То, что для Варшавы смысл польско-советской войны сводится не к победе над чуждой идеологией, а к максимальному ослаблению России (независимо от формы правления), хорошо понимали тогда представители старой России — казалось бы, естественные союзники Пилсудского. Именно наступление поляков на Киев приводит генерала Брусилова в Красную Армию, а часть эмиграции — к идеологии сотрудничества с советской властью в форме «сменовеховства». У белых, с оружием в руках сражавшихся с большевиками, это наступление не встретило поддержки. Сотрудничали с Пилсудским в вооруженной борьбе лишь некоторые интеллигенты, в начале века приложившие немало усилий для развала России (Мережковский[3], Гиппиус, Савинков, Николай Чайковский).

_______________________________
3 Тем, кто составил мнение о Мережковском исключительно под влиянием разгромных оценок советского времени, есть смысл почитать его публицистику начала ХХ в. Многие статьи поразительно напоминают Новодворскую.

Итак, советско-польская война практически не изменила границ, при которых начиналась, но добавила в отношения двух народов свежие обиды. У поляков сложилось представление, что даже радикальная смена политического режима в России не привела к отказу этой державы от стремления поглотить Польшу. Как-никак Варшава была единственной столицей европейского государства, которую пыталась взять Красная Армия.
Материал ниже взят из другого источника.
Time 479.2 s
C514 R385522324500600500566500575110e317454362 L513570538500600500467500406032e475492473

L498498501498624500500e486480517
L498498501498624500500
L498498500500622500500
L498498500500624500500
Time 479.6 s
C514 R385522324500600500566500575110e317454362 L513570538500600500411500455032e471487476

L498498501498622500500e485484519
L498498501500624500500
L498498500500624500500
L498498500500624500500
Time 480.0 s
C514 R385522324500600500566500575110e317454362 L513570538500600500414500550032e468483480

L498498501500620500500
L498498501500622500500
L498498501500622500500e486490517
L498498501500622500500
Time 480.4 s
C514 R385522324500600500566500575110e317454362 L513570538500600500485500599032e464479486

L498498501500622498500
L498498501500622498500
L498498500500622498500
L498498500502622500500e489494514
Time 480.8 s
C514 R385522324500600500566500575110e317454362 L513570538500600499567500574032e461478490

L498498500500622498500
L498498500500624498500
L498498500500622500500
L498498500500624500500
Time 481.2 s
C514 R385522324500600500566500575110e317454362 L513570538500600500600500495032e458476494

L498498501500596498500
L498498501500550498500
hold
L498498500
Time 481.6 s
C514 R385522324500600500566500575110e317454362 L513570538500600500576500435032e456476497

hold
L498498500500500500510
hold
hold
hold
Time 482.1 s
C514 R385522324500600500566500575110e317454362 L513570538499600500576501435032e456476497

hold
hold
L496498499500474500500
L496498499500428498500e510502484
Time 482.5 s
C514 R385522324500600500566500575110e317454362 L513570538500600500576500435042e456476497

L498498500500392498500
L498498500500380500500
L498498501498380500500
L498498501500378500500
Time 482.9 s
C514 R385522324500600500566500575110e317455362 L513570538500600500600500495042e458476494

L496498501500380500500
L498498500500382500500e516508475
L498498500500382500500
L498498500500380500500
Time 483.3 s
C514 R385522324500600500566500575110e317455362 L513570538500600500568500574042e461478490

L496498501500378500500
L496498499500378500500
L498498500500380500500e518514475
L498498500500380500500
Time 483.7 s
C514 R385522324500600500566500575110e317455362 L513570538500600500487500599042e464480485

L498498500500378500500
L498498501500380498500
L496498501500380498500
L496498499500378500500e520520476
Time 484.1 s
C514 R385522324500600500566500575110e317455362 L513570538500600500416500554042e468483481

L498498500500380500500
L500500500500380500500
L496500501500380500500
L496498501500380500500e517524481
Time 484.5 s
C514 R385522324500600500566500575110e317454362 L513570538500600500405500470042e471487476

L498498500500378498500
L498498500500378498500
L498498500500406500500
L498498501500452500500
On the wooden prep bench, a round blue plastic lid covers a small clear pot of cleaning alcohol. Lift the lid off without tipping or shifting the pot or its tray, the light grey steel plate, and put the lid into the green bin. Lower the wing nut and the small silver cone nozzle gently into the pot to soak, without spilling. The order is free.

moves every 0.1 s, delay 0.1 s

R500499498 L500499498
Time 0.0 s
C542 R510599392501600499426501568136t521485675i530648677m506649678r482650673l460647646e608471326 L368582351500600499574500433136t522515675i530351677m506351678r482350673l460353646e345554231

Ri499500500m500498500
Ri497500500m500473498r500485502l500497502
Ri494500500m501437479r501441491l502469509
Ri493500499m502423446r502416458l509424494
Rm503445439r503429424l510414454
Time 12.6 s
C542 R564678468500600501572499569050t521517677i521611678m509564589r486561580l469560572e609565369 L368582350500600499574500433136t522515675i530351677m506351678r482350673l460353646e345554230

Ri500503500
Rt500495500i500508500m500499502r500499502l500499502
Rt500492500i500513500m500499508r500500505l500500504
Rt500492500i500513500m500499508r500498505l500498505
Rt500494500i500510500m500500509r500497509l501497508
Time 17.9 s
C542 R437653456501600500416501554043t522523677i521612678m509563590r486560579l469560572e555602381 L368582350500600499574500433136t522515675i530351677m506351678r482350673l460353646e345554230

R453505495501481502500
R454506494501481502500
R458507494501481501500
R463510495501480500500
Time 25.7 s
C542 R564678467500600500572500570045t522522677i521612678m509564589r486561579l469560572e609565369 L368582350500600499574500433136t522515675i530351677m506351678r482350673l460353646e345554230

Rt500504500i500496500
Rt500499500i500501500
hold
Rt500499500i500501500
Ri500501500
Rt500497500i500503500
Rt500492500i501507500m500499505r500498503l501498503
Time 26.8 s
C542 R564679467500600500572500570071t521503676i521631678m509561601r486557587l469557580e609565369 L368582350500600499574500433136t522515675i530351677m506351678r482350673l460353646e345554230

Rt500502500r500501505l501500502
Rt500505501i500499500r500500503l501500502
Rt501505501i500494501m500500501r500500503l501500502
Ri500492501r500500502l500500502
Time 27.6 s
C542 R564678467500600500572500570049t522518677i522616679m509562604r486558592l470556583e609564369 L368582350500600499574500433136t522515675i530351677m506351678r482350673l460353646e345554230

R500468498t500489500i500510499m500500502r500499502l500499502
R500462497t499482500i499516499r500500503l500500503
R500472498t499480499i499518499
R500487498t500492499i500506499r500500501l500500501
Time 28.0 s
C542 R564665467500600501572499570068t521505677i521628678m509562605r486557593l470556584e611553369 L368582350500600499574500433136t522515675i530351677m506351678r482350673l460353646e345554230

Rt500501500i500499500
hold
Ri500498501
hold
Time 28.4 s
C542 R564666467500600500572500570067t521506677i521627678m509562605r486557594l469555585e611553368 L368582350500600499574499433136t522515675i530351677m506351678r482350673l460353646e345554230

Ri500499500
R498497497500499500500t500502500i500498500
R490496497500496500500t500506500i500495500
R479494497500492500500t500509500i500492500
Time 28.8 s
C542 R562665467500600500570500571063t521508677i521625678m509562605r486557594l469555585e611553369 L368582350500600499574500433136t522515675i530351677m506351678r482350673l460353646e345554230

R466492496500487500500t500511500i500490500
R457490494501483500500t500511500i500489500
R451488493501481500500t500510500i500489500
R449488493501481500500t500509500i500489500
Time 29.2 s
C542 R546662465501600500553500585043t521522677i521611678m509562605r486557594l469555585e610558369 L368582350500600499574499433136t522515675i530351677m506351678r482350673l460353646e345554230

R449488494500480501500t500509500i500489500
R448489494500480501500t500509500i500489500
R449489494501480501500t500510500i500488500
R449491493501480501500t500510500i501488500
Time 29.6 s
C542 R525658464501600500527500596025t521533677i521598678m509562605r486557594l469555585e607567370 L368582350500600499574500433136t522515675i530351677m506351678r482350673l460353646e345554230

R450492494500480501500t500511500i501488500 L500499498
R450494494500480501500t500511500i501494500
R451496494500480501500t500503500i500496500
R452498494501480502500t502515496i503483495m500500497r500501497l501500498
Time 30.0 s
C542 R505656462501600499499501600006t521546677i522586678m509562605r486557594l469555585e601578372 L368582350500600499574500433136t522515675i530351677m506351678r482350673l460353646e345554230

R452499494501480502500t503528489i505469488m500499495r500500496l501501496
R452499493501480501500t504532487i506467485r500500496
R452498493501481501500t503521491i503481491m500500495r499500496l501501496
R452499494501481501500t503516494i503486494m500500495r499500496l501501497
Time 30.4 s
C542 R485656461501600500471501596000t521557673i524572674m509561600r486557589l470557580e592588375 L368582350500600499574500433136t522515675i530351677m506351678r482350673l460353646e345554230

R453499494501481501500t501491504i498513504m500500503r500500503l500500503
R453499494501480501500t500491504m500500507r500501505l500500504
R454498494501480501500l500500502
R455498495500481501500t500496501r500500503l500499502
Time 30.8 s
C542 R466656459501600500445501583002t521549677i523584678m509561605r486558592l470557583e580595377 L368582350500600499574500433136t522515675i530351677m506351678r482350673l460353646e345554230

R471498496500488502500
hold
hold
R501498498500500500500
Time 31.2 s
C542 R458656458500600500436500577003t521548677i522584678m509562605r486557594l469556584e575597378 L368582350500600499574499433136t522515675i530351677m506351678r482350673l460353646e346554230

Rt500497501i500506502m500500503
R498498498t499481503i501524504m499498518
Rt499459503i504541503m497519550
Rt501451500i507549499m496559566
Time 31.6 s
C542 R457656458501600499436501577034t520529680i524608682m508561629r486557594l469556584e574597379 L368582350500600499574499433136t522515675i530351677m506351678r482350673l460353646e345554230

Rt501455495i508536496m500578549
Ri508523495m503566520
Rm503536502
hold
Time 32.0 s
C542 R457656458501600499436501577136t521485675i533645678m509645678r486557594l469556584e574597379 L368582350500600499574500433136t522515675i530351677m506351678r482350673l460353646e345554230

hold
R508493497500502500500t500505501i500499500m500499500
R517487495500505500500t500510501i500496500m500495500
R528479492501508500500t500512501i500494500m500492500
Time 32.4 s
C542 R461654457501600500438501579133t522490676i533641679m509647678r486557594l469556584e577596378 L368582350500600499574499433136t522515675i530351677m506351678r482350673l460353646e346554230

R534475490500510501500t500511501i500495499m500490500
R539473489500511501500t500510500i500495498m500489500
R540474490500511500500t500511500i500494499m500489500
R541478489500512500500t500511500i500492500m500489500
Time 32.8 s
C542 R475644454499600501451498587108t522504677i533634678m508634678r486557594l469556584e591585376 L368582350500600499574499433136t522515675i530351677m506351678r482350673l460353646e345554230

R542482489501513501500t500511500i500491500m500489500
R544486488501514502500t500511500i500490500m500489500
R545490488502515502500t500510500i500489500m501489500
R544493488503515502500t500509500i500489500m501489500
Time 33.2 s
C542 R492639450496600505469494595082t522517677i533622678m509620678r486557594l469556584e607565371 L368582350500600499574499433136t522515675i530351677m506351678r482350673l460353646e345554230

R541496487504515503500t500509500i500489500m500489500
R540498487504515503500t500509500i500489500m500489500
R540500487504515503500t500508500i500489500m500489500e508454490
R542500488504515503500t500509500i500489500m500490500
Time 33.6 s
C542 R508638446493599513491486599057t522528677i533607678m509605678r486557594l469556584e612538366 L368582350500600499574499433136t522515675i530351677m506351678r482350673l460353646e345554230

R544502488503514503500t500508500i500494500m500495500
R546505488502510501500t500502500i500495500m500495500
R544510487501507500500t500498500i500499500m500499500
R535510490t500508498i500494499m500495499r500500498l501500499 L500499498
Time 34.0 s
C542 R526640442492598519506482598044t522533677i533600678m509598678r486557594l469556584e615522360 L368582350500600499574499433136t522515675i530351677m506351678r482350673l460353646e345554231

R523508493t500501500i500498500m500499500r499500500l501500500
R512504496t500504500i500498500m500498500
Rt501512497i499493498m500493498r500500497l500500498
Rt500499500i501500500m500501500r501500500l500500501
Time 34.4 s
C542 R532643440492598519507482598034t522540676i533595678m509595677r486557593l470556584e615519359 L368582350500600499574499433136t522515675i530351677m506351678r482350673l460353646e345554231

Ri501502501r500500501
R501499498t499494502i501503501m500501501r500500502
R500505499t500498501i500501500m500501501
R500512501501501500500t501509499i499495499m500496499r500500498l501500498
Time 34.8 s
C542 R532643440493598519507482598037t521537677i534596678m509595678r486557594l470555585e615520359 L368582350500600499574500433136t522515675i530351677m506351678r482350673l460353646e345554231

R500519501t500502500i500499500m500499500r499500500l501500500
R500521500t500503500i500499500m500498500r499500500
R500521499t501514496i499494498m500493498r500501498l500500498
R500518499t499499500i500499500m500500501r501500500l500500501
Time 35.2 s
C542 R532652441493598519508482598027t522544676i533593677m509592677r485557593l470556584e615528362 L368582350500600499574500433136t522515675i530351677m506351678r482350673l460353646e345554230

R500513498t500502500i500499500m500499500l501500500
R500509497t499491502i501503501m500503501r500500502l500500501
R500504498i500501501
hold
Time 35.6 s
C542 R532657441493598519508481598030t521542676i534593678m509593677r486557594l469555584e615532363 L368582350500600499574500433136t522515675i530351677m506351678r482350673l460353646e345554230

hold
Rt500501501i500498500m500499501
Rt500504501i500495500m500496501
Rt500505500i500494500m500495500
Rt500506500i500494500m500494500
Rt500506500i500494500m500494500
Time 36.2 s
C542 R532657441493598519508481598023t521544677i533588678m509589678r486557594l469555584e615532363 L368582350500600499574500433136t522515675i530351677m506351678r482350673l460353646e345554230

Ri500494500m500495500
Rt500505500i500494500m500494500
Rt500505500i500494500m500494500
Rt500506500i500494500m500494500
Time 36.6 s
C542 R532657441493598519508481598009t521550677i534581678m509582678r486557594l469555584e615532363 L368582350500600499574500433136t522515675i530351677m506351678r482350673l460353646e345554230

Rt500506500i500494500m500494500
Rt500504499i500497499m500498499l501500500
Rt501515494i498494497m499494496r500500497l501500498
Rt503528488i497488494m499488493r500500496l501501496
Среди российских обид традиционно на первое место выдвигается проблема массовой гибели красноармейцев в лагерях военнопленных в 1919—1921 гг. Согласно последнему наиболее авторитетному исследованию — предисловию доктора исторических наук Геннадия Матвеева к сборнику документов «Красноармейцы в польском плену», численность умерших составляет, скорее всего, 18—20 тыс. Это в несколько раз меньше, чем зачастую утверждается в литературе. Однако статистика свидетельствует, что в советских лагерях для польских пленных смертность была значительно ниже (хотя советские республики страдали от голода и эпидемий больше, чем Польша). Существенно меньше, чем в польских лагерях, была и смертность немецких военнопленных в советских лагерях во время Великой Отечественной, и заключенных в сталинском ГУЛАГе. Конечно, уровень смертности красноармейцев в немецких лагерях в годы Второй мировой заметно выше, чем в тех польских. Но этого обстоятельства никак не достаточно, чтобы снять с тогдашнего польского руководства ответственность за невыносимые условия содержания пленных.

Однако обращает внимание, что тема советских пленных, содержавшихся в лагерях в Польше, стала активно звучать начиная с 90-х прошлого века. До этого, в том числе и в 20—30-е годы, когда вопрос, казалось бы, был «горячим», о них упоминали весьма скупо. Нет, она не замалчивалась преднамеренно, но и никак не раздувалась, хотя для этого существовали все колоссальные возможности советской пропаганды. И такая официальная позиция выглядит тем более странной, поскольку гражданская война в СССР официально называлась «иностранной военной интервенцией и гражданской войной». Слово «интервенция» ставилось на первое место. А ведь участие войск почти всех иностранных держав по сравнению с белыми армиями было символическим, и полномасштабная война шла лишь с Польшей. Таким образом, последняя предстает как едва ли не модельный интервент.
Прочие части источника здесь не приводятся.